Computers have been getting more powerful and faster for a long time, and they will continue to do so. Since the 1890 US census, when electromechanical tabulating machines were employed to count demographics data using punched cards, computer capabilities have seen exponential growth. This growth spans five computing paradigms: electromechanical, relays, vacuum tubes, transistors, and integrated circuits – going back much further than the 1965 formulation of Moore’s Law by Gordon Moore that applies only to integrated circuits. Even world wars, the Great Depression, and the boom and bust of the internet didn’t break the trend. In addition to computing power, many other capabilities of computers see exponential growth – disk drive capacities double every 18 months, and pixels per dollar in digital cameras double every year. While improvements in silicon integrated circuits will almost definitely end (as shrinking silicon transistor parts becomes impractical or impossible), another computing paradigm will take over where 2D silicon chips leave off. Several different potential paradigms are well poised to take the next step. For example, promising work has been conducted with 3D chips, optical computing, carbon nanotube computing, and other forms of molecular computing. Nevertheless, experts have consistently warned that the end of Moore’s Law could be just around the corner – even Gordon Moore himself predicted only that the trend would last 10 years.
Continual cries about plateauing computational capabilities are sensible on the surface, since most technologies see a period of brief but rapid growth, followed by much slower growth. This general phenomenon can be explained with simple economics. When a technology is new, there are often problems with it, so there is large demand for improvements. At the same time, the cost of supplying a marginal improvement to the technology is low, since there is low hanging fruit. When the demand for marginal improvements of a technology outstrips the cost of supplying this improvement, the technology faces rapid growth. As the technology improves, however, there is an increase in the cost of supplying a marginal improvement to the technology (since the “easy” gains have already been achieved) and the demand for marginal improvements decreases (since the technology can generally fulfill all of its applications adequately), so gains become much smaller.
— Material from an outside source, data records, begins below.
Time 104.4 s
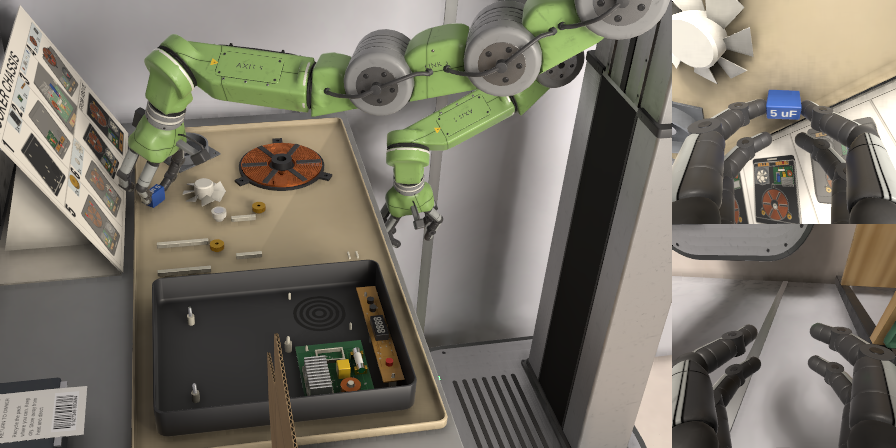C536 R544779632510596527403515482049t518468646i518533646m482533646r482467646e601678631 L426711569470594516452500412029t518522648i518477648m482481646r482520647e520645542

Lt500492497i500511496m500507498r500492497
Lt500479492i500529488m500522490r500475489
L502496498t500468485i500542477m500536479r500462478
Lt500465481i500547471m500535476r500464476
At a certain point, the cost of improving the technology may outstrip the demand for any improvement, and improvements stop altogether. Improvements in the technology only pick up again if the costs to these improvements are decreased below the demand (say, by improvements in other technologies).
Computers, however, are unusual in a number of regards. As computers improve, new capabilities are constantly realized. We weren’t buying iPhones for $10M 20 years ago, which is around what the computing power would have cost. As there are constantly new uses for improved computers on the horizon, the demand for marginal improvements in computers stays high. Today, we see demand for improved computer power for several applications, including AR/VR and Big Data. On the supply side, we use computers to create the next generation of computers, creating a positive feedback loop. We wouldn’t be able to create next decade’s computers without this decade’s computers. Consider the analogy of picking low hanging fruit from a tree, then using the branch that was attached to this fruit to knock down higher, out of reach fruit. The branch attached to that fruit can then be fastened to the first branch to reach even higher fruit, and so on. Basically, the cost to supply marginal improvements in computers does not explosively increase the way it does for most technologies. This feedback loop is unusual in how strong it is – lightbulbs aren’t really used to make better lightbulbs, even if they do allow scientists to stay up slightly later and work a little bit harder. Since the cost of marginal improvements in computers doesn’t systematically increase the way it does for other technologies, and the demand doesn’t decrease, computers are perpetually “stuck” in a condition that is more reminiscent of a new technology – leading to long-standing exponential growth.
The implications of exponential growth for computers go beyond the computer industry itself. Other fields and industries that are heavily dependent on computer capabilities can likewise see exponential growth. For instance, in the decades to come, we will likely see exponential gains in the fields of computational nanotechnology, computational neuroscience, and bioinformatics. Each of these fields has the potential to be transformative to society at large. Unfortunately, culture is often slow to catch up to technology, and so the number of people going into those fields is probably disproportionately small compared with how important these fields will become. Students trying to have a particularly large impact might have a better chance in one of these fields than in other related fields that don’t rest on computer capabilities.